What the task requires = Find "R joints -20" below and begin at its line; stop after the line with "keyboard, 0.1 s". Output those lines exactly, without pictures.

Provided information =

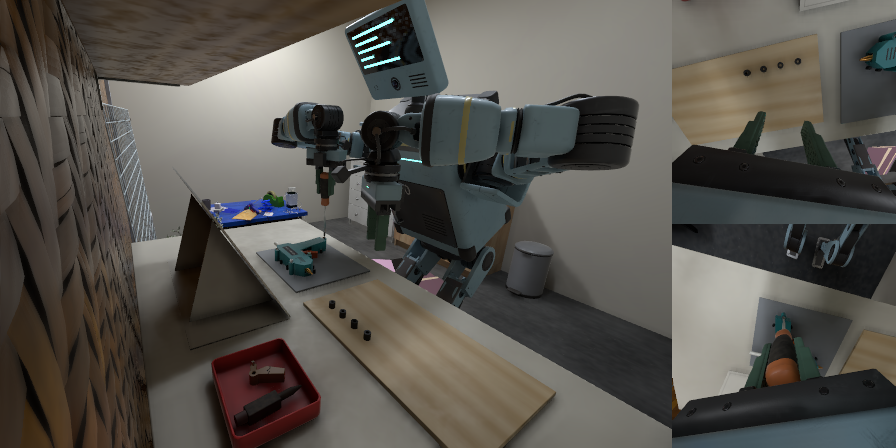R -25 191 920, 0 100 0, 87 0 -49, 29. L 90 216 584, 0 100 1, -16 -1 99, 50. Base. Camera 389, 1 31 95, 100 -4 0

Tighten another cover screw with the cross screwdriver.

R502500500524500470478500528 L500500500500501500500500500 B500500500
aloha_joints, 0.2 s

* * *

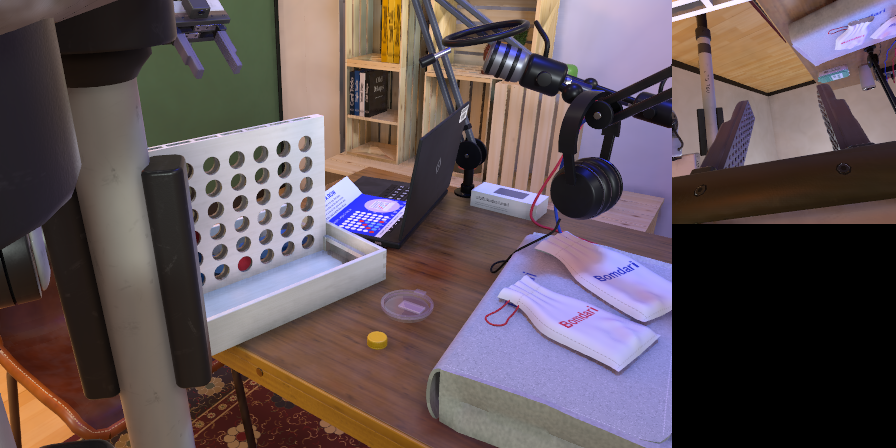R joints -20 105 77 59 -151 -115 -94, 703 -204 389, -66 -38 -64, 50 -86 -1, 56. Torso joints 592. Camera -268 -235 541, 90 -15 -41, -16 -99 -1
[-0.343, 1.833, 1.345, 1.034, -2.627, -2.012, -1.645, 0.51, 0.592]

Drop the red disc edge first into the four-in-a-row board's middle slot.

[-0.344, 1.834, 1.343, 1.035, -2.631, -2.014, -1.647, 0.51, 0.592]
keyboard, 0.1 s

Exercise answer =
R joints -20 105 77 59 -151 -115 -94, 703 -204 389, -66 -38 -64, 50 -86 -1, 56. Torso joints 592. Camera -268 -235 541, 90 -15 -41, -16 -99 -1
[-0.343, 1.833, 1.345, 1.034, -2.627, -2.012, -1.645, 0.51, 0.592]

Drop the red disc edge first into the four-in-a-row board's middle slot.

[-0.344, 1.834, 1.343, 1.035, -2.631, -2.014, -1.647, 0.51, 0.592]
keyboard, 0.1 s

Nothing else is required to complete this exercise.